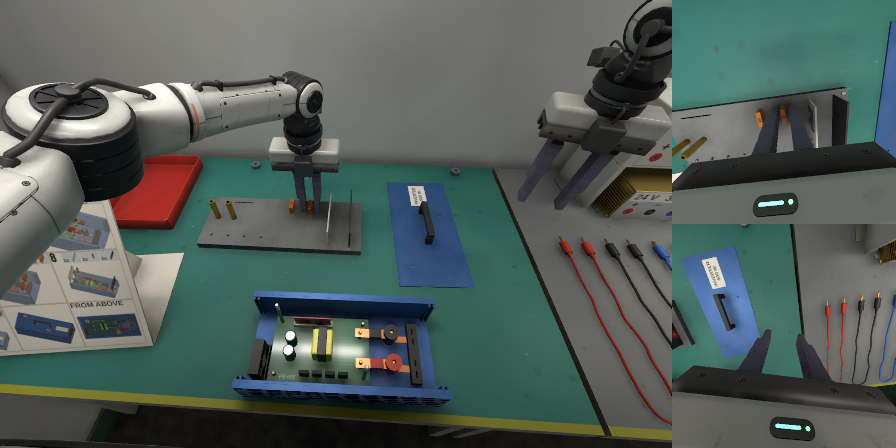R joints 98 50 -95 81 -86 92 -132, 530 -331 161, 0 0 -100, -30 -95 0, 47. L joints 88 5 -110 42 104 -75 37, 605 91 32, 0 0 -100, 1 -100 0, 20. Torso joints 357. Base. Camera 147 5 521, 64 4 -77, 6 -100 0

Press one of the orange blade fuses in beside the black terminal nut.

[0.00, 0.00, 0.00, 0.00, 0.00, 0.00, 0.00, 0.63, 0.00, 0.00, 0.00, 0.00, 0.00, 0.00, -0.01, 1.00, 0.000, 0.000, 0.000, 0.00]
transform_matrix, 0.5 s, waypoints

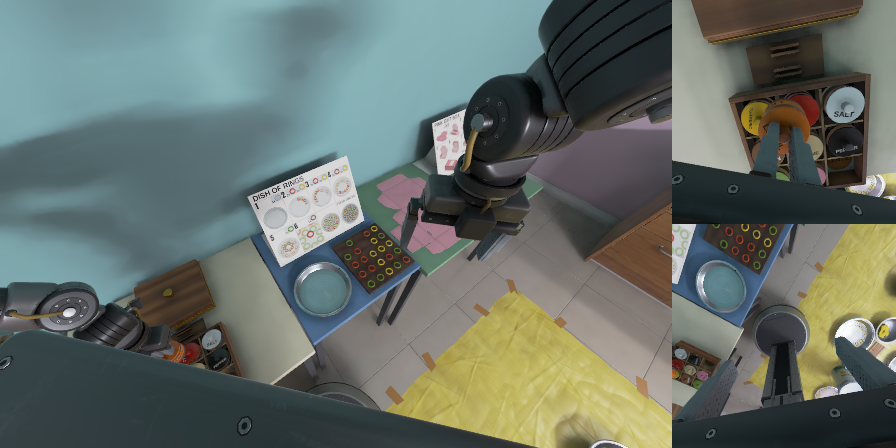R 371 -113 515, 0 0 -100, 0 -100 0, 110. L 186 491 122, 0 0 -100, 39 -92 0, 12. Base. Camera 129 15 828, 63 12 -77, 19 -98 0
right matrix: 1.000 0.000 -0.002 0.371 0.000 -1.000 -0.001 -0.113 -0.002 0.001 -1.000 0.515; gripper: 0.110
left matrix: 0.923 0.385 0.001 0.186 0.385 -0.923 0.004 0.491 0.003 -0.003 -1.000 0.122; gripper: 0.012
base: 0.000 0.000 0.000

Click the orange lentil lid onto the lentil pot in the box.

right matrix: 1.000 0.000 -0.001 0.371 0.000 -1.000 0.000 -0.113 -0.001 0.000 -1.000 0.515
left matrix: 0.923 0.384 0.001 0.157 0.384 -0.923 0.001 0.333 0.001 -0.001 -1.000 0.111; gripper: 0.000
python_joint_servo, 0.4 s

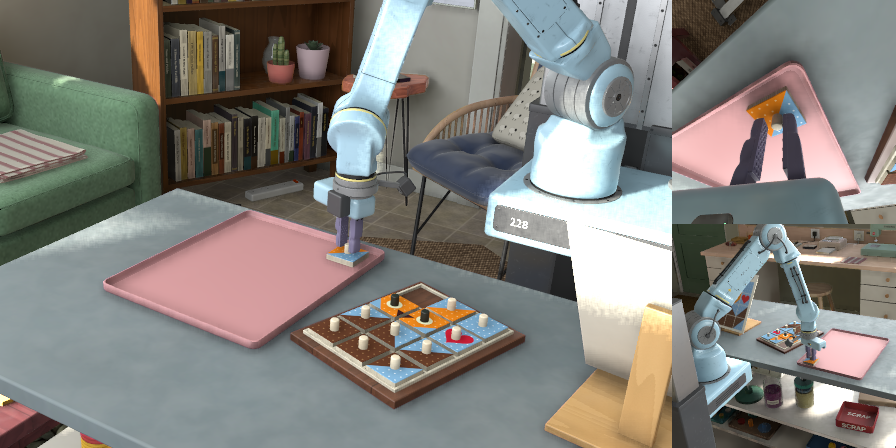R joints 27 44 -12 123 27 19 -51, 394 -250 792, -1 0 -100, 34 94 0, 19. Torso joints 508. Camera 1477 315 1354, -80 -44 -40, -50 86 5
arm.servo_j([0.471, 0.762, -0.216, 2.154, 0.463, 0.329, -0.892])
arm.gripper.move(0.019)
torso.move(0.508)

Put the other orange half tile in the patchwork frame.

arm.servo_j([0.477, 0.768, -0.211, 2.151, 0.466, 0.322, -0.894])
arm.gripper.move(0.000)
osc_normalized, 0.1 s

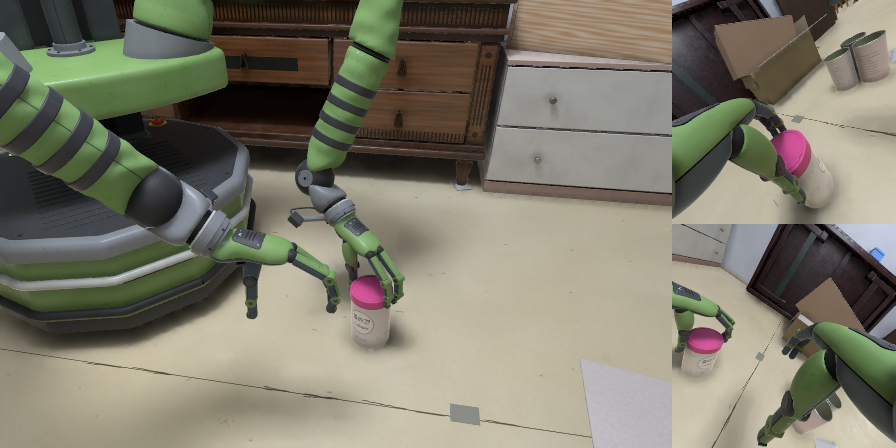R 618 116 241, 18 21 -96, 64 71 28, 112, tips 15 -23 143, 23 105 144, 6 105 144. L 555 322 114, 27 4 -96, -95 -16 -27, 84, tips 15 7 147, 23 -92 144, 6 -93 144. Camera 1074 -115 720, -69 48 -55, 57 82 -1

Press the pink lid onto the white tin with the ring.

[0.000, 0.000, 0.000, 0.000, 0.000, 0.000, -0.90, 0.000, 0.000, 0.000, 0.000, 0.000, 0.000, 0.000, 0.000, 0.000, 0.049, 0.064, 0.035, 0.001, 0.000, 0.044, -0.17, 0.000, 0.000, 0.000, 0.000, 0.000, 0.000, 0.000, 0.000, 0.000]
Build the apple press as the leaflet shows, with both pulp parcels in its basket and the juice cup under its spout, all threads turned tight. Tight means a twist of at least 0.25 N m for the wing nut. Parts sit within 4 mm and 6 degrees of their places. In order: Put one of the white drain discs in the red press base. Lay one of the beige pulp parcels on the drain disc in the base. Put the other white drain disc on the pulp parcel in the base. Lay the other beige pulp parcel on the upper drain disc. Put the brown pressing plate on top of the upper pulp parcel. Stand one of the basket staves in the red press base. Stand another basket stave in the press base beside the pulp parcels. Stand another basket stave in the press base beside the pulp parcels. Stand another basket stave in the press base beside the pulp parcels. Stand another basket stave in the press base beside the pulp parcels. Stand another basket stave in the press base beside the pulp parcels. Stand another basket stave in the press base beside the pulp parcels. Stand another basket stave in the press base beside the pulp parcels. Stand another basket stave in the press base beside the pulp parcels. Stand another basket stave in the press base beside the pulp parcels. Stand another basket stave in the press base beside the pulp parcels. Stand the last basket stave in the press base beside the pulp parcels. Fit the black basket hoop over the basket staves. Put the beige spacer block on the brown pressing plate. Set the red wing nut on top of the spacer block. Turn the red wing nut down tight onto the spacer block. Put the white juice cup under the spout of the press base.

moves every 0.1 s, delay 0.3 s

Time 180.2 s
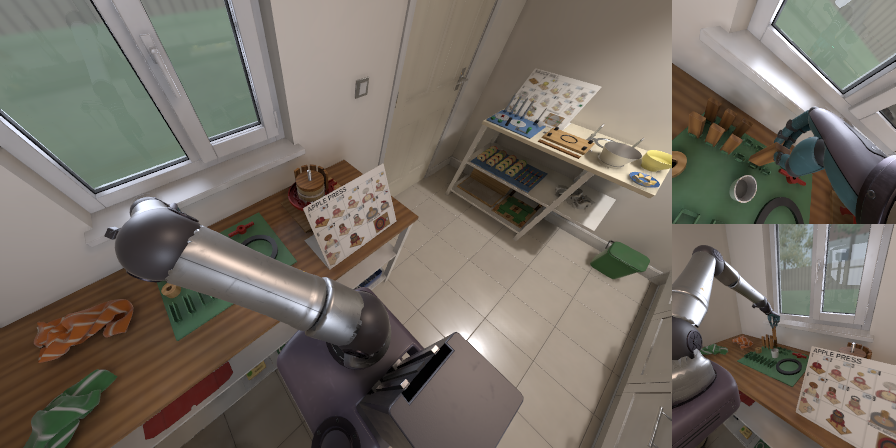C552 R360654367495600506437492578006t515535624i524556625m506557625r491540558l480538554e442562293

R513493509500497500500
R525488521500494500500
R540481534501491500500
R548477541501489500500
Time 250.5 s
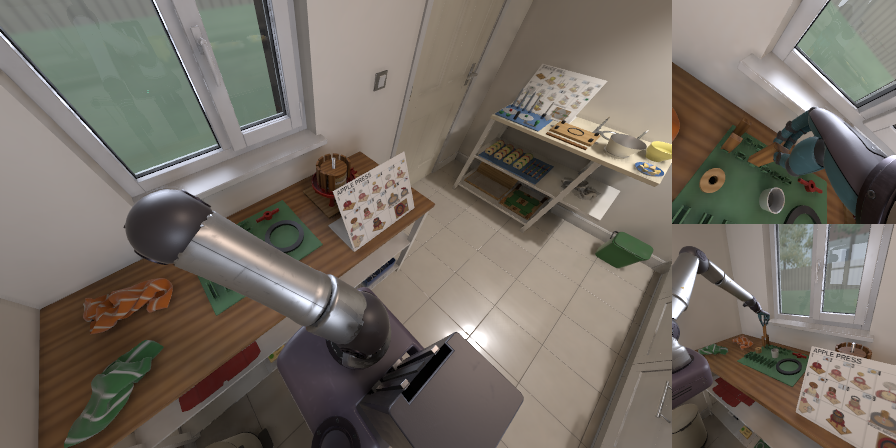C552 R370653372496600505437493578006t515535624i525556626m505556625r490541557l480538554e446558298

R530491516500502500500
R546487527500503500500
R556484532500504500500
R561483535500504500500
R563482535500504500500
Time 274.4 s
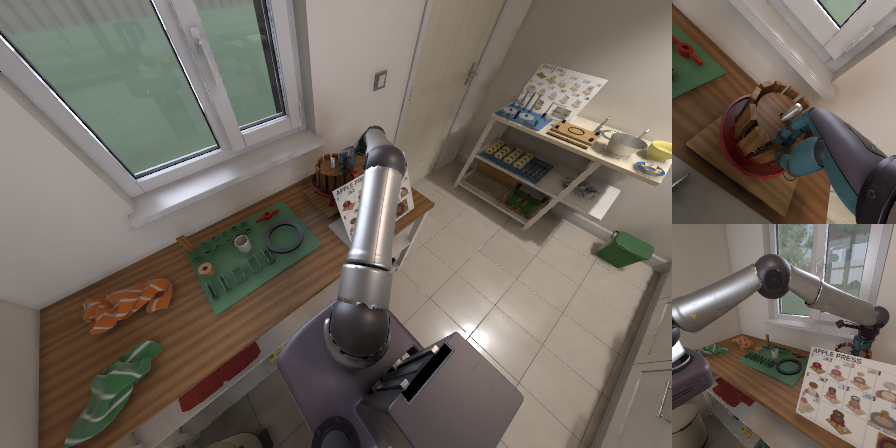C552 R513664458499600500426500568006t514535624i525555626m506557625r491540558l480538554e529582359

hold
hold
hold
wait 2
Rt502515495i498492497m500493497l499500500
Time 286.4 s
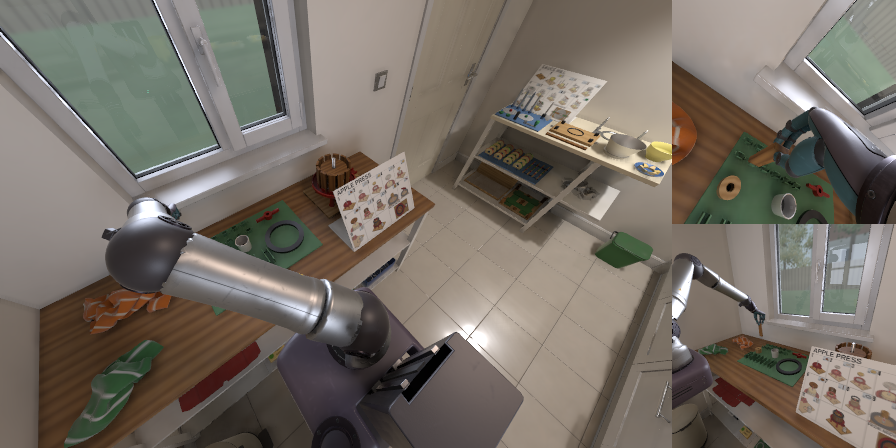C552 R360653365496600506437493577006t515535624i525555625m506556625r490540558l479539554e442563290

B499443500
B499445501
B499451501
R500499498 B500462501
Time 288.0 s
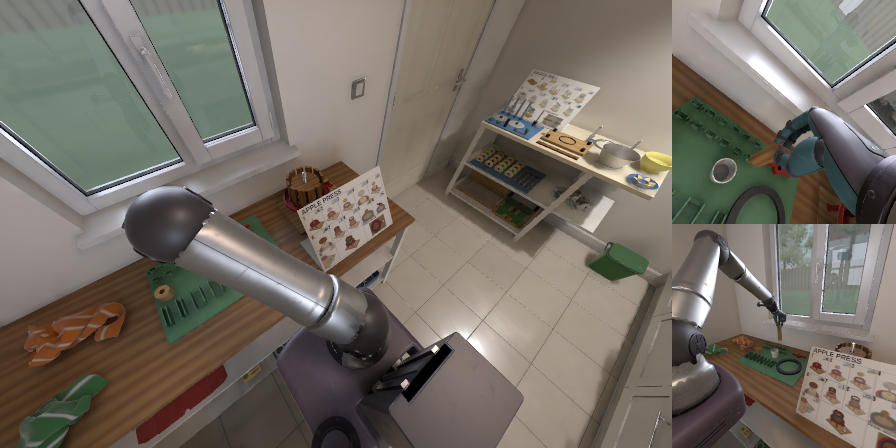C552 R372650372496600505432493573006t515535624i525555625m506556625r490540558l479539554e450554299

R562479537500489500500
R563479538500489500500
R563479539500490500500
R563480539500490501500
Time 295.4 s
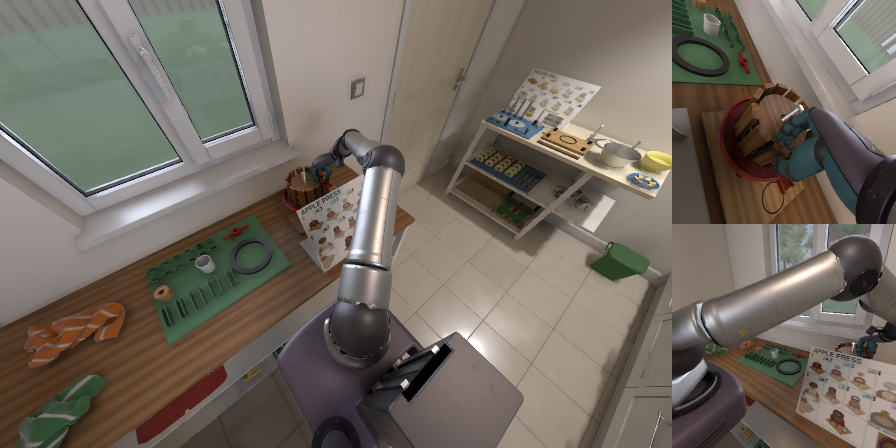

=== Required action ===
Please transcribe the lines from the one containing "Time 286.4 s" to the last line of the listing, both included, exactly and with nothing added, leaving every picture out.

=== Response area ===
Time 286.4 s
C552 R360653365496600506437493577006t515535624i525555625m506556625r490540558l479539554e442563290

B499443500
B499445501
B499451501
R500499498 B500462501
Time 288.0 s
C552 R372650372496600505432493573006t515535624i525555625m506556625r490540558l479539554e450554299

R562479537500489500500
R563479538500489500500
R563479539500490500500
R563480539500490501500
Time 295.4 s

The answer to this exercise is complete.